The expect lifetime of your customers is then: 1 / 0.145 = 6.9 years. If you are able to reduce the churn to 8% after hard work. The average lifetime increases to no less than 12.5 years. 7. Customer Acquisition Cost (CAC) We have already discussed the concept of customer acquisition Boost sales Encourage cost (CAC) sideways. The CAC shows which recruitment costs can be related to the acquisition of a customer. In formula: CAC = total acquisition costs / number of new customers So suppose we bring in 50 new customers with a marketing campaign that cost $10,000, then the CAC is 10,000 / 50 = $200.

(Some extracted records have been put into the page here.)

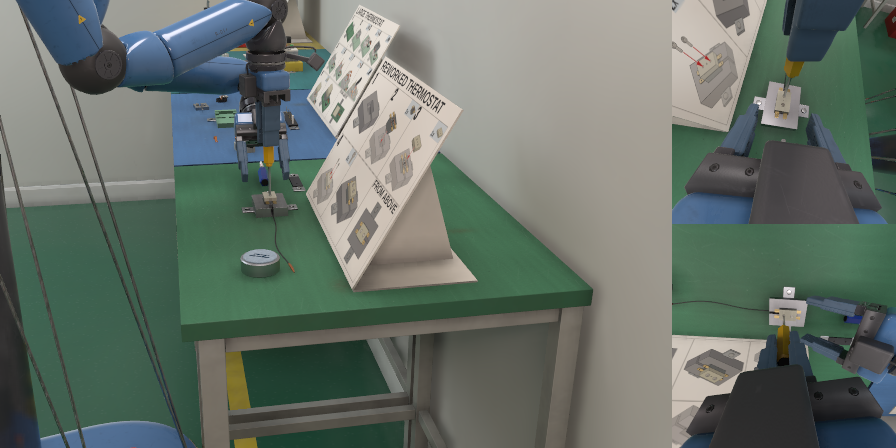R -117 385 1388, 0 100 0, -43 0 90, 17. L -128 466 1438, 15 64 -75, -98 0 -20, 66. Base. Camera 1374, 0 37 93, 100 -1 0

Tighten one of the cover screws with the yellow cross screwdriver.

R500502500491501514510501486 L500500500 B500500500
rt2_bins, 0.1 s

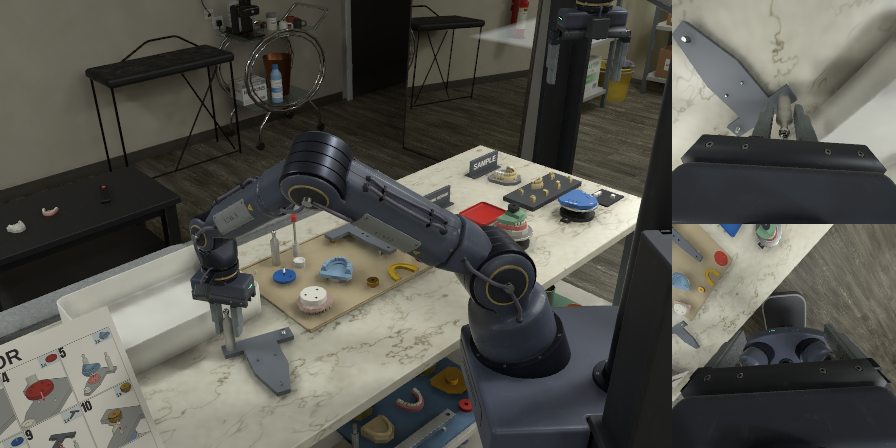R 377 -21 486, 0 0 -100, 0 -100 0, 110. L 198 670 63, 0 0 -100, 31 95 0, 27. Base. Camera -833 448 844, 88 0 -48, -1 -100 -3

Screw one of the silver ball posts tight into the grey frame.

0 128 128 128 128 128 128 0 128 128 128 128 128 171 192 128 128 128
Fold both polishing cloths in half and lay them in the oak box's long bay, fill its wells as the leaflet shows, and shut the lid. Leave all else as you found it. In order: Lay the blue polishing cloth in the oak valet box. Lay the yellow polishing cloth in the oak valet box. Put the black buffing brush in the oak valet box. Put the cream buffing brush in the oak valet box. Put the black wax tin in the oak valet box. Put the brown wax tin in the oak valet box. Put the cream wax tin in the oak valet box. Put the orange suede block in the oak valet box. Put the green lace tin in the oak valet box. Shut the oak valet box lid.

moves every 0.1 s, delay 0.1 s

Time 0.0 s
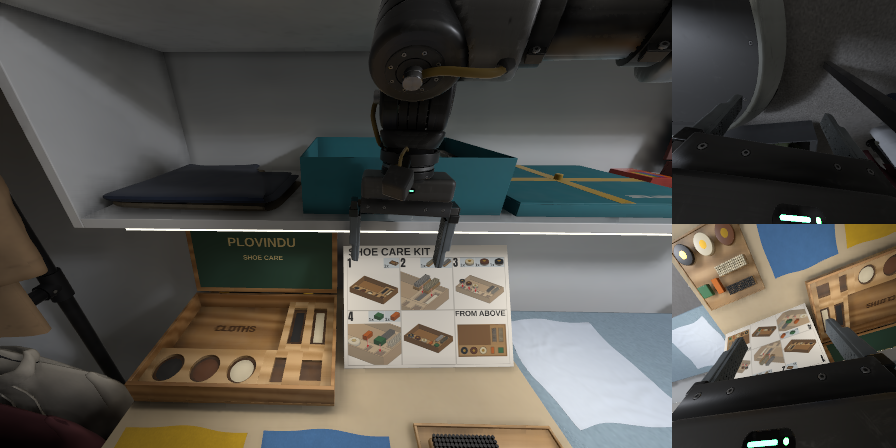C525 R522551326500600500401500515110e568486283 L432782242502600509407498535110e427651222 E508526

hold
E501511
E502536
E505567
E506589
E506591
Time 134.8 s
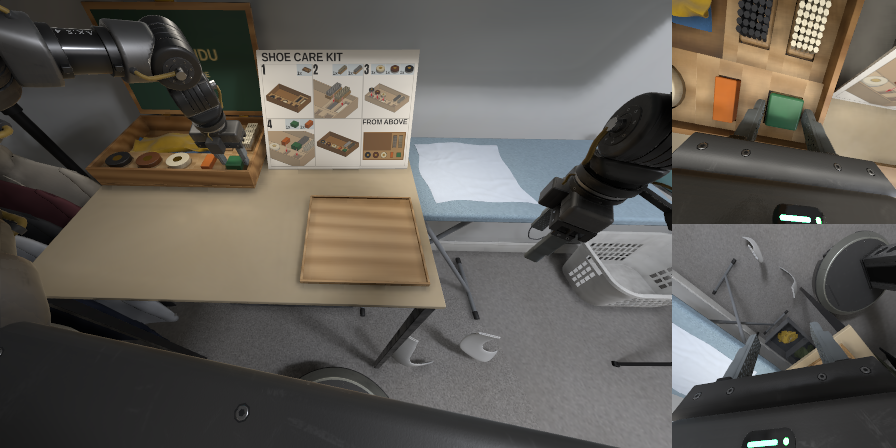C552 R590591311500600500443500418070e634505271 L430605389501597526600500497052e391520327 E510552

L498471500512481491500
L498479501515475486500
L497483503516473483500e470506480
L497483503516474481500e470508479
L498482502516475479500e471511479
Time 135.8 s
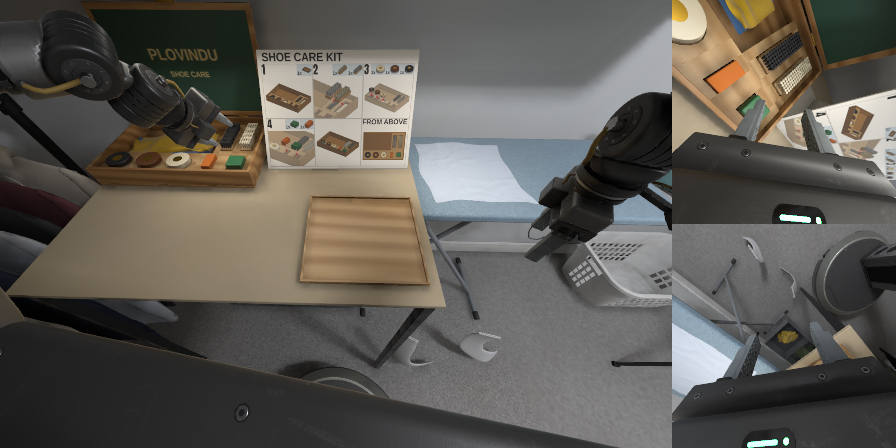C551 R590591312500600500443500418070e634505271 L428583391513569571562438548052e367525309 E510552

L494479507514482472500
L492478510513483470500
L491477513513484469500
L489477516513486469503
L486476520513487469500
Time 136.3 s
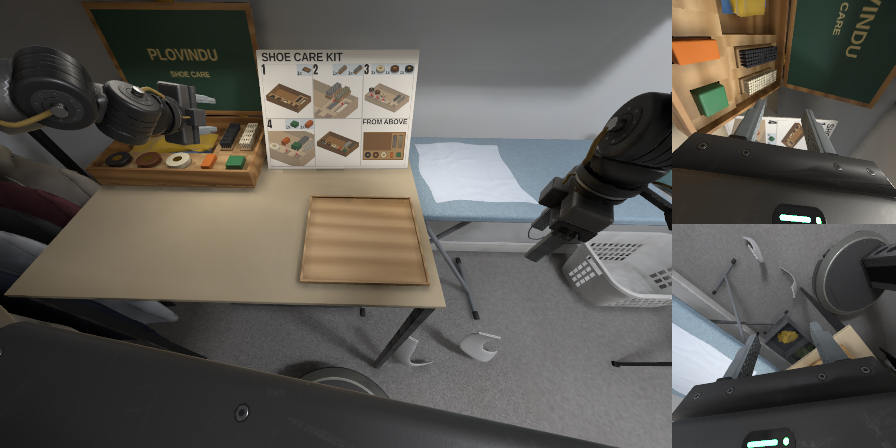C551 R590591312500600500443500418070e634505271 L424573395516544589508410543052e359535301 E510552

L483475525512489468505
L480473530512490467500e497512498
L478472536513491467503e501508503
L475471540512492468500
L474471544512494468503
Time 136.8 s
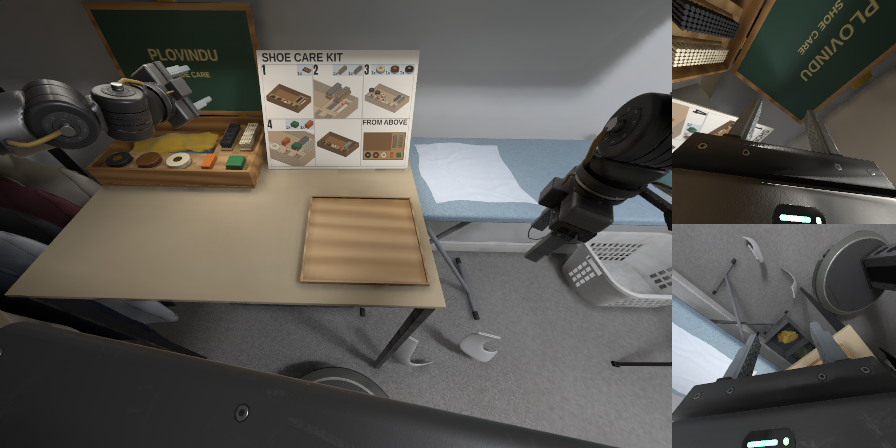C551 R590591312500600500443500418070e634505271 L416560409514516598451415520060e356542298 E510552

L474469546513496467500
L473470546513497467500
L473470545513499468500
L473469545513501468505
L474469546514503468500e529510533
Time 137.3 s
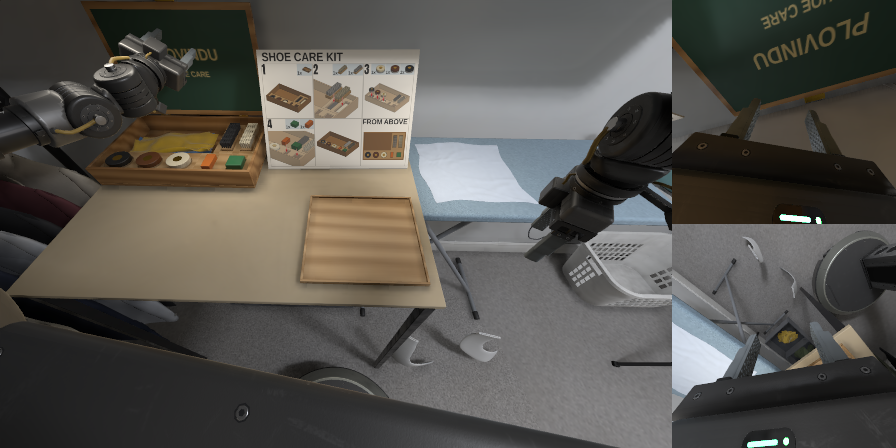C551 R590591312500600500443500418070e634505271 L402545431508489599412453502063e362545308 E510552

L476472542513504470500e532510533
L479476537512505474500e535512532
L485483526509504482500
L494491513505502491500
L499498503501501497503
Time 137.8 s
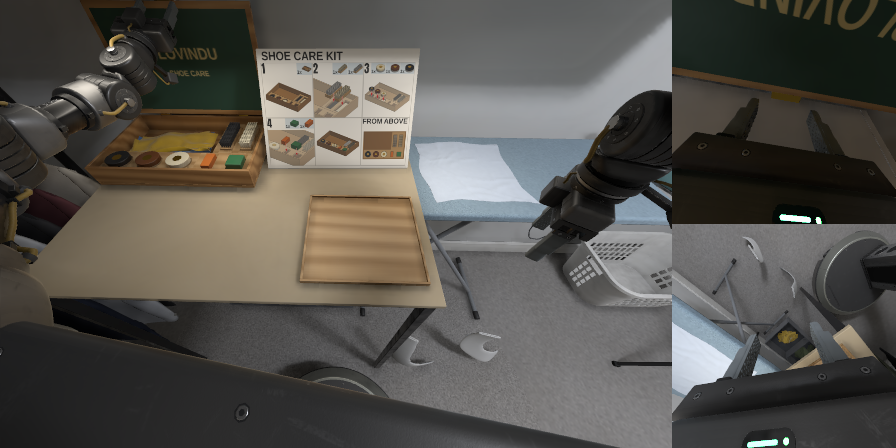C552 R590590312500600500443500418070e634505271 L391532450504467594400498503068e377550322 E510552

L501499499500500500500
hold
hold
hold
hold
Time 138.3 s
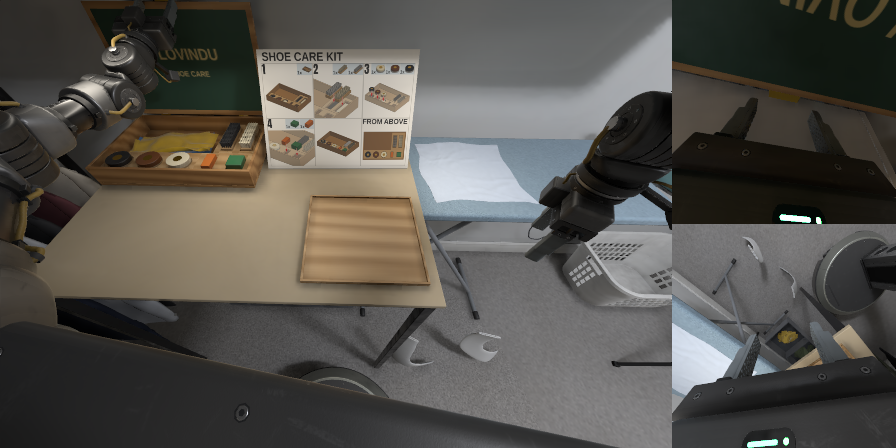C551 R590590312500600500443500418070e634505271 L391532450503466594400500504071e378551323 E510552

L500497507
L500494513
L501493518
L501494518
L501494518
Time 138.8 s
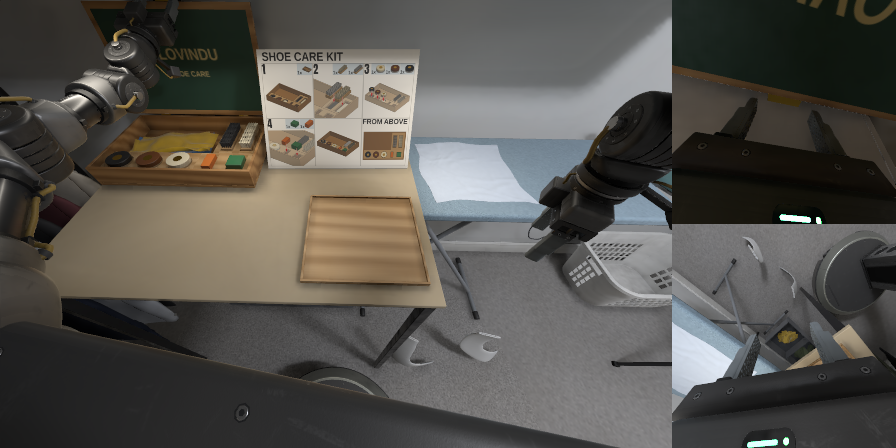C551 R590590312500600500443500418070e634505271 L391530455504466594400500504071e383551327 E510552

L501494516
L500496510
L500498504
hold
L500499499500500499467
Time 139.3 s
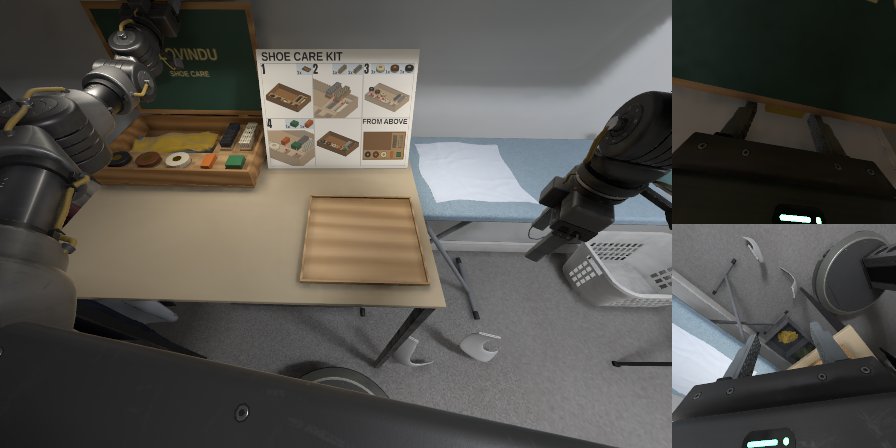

Increase Revenue Incentivize
Again, you can choose whether only directly related costs are includ, such as online advertising, or also overhead, such as marketing salaries. Whatever choice you make, it is important that you work with consistent definitions that are unambiguously apply in the various departments in an organization. Avoid that departments such as finance and Luxembourg Phone Number marketing use different definitions and therefore speak a different language. Case ‘telecom company’ One more note about CAC. As I mention in my discussion of churn, it is essential that metrics are consider in the right context.
Retain new customers Incentivize
A short case to illustrate this. Example of how you can put different metrics next to each other. A telecom company evaluates three different channels: a specialist telecom shop, a retail chain and its own webshop. The sales department of the telecom company is initially extremely satisfice with the retail chain with which an agreement has been enter into. This channel attracts no less than 200,000 customers on an annual basis. The CAC (customer acquisition cost) of the retail chain also looks good and is well below the level of that of the telecom shop. However, the finance department delicately points out a number of other metrics: churn and ARPU (average revenue per user).